The two tombs, seven and ten metres deep respectively, were found to contain a number of artefacts, including 40 funerary cones, 36 Usahbti statues, and funerary furniture, some of which was gold plated.

Of particular interest is a large painted wall, which has survived almost intact. “It’s really beautiful,” said famed Egyptologist Zahi Hawass, “and typical 18th dynasty. It looks like it was painted yesterday. In my opinion, this could be the best painted wall discovered in Draa Abou Naga in the last 100 years.”

The mural has emerged almost untarnished (AFP/Getty)

Also discovered were a number of mummies, skeletons, and a large painted statue of a woman named Isis Nefret – believed to be the mother of the tomb’s occupant – in the form of the Ancient Egyptian god of the afterlife, Osiris. “It’s in near perfect condition,” said Mr Alnani.

Mostafa Waziry, who is leading the excavation, said he believes the find to be related to one that was announced three months ago. Less than 100 metres from the site his team announced the discovery of another important tomb, which Mr Hawass described then as “the discovery of the year”. It contained a goldsmith named Amenemhat who lived 3,500 years ago, along with a host of other mummies and artefacts. It also included evidence that a man called “Marty” was buried there, although his body was never discovered. Speaking of one of the bodies found in the most recent tomb, Mr Waziry said: “I believe this is Marty.”

The statue of Isis Nefret who is said to be the mother of the tomb’s occupants is made of wood and is in ‘perfect condition’ (AFP/Getty)

With his “year of discoveries” coming to an end, Mr Alnani said that the results have been “exceptional”. Other notable finds this year include a Roman-era mass grave near the Upper Egyptian town of Minya, a previously unknown pyramid at the Dahshur necropolis, and an eight-metre tall statue of King Psamtek I found in a suburb of East Cairo.

With tourism struggling since the revolution in 2011 and in the wake of recent terrorist attacks, Mr Alnani is trying to use “the power of Egyptian monuments” to get positive images of the country back into the press. This year has seen a number of large choreographed press events for announcements of impressive discoveries, leading to suspicions of the ministry strategically releasing finds for maximum effect, although ministry officials deny this.

At an event in September, Mr Waziry declared that they expected to find new discoveries in the area. “The next day, we started working immediately,” he said, adding that the ministry only became aware of this latest find “10 days after the previous announcement”.

Egypt hopes that the findings will encourage tourism, which has decreased since the Arab Spring of 2011 (AFP/Getty)

Speaking during Saturday’s announcement, Mr Alnani mentioned how important it was to see tourism restored to Egypt.

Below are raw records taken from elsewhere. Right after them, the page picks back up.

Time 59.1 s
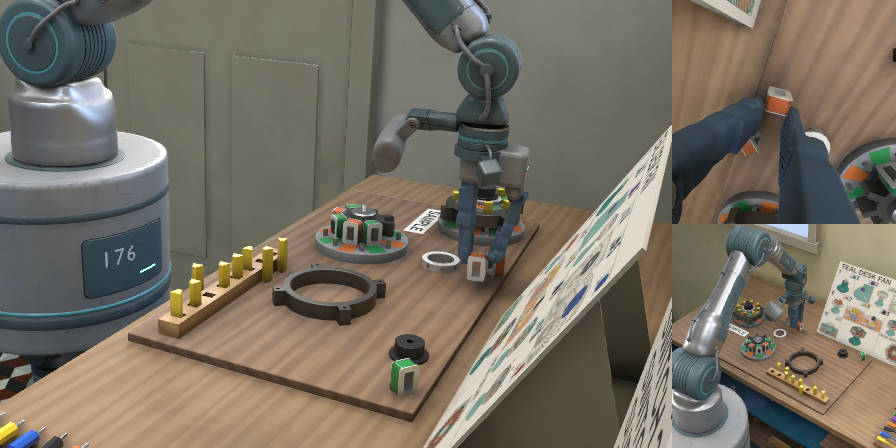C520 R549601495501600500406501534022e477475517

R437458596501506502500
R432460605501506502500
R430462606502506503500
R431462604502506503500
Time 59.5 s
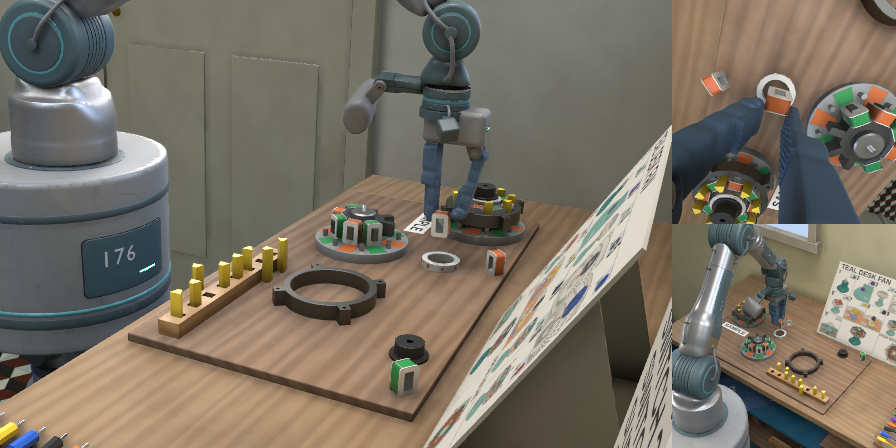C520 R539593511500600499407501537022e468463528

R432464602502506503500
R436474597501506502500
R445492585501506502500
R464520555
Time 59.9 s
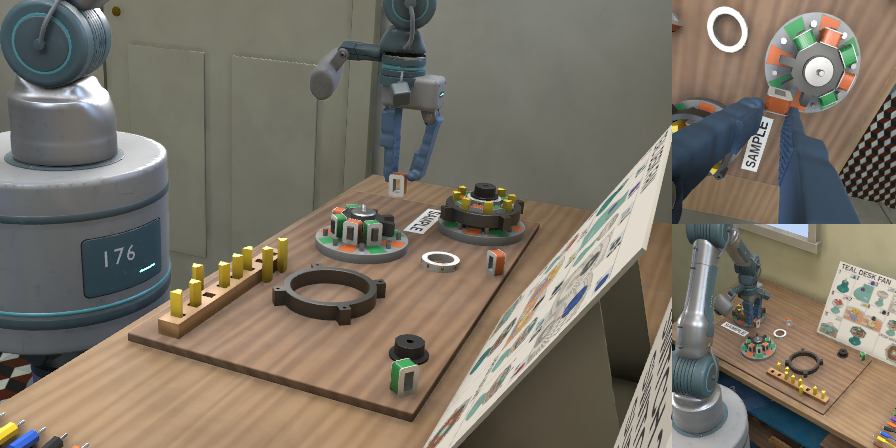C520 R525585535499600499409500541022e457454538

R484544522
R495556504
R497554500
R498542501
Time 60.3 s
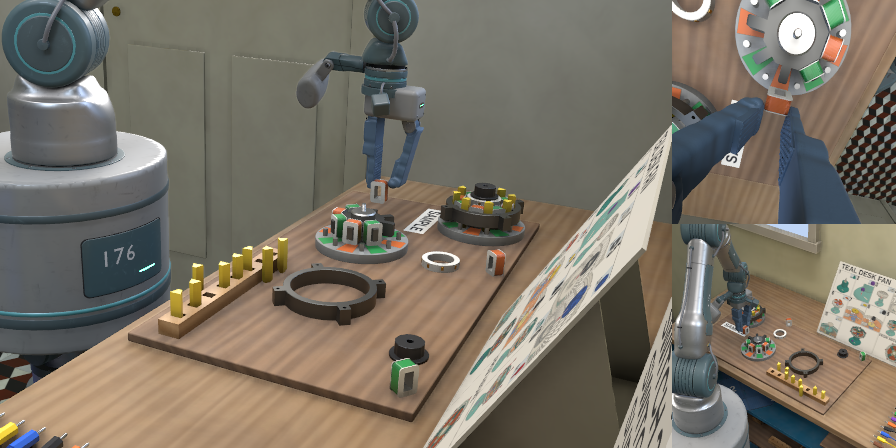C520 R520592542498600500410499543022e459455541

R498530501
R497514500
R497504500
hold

But with Egypt currently reeling from its worst terror attack in modern history, in which as many as 305 worshippers were killed in a gun-and-bomb attack on a mosque in North Sinai on 24 November, the coming season is expected to see a further drop in visitors.

The loss of Western tourism has greatly affected the ministry’s work, which in 2014, reported a 95 per cent drop in revenue from ticket sales, its main source of income. “If we have enough money then we have no problem,” said Mr Alnani, “but if not, we have to balance our expenses between maintaining monuments and making excavations.”

Archaeologists are restoring artefacts in hope of attracting museum visitors (AFP/Getty)

With some of the world’s largest ancient monuments to maintain, Mr Alnani is under pressure to make up this shortfall. According to Mr Hawass, the ministry can spend up to 1.3 billion Egyptian pounds (£54.6m) a year on maintenance of monuments alone. In addition, the Grand Egyptian Museum, under construction near the Great Pyramids, is estimated to cost over $1bn (£750m), millions more than its original budget.

But according to Mr Waziry, there are other projects in the pipeline. He maintains that no other new discoveries have yet been made, but that he believes they are about to uncover a new tomb in Draa Abou Naga “within weeks”. “What you see above ground is not more than 40 per cent of Ancient Egypt,” he said. “If you start digging anywhere, you’re going to find a lot.”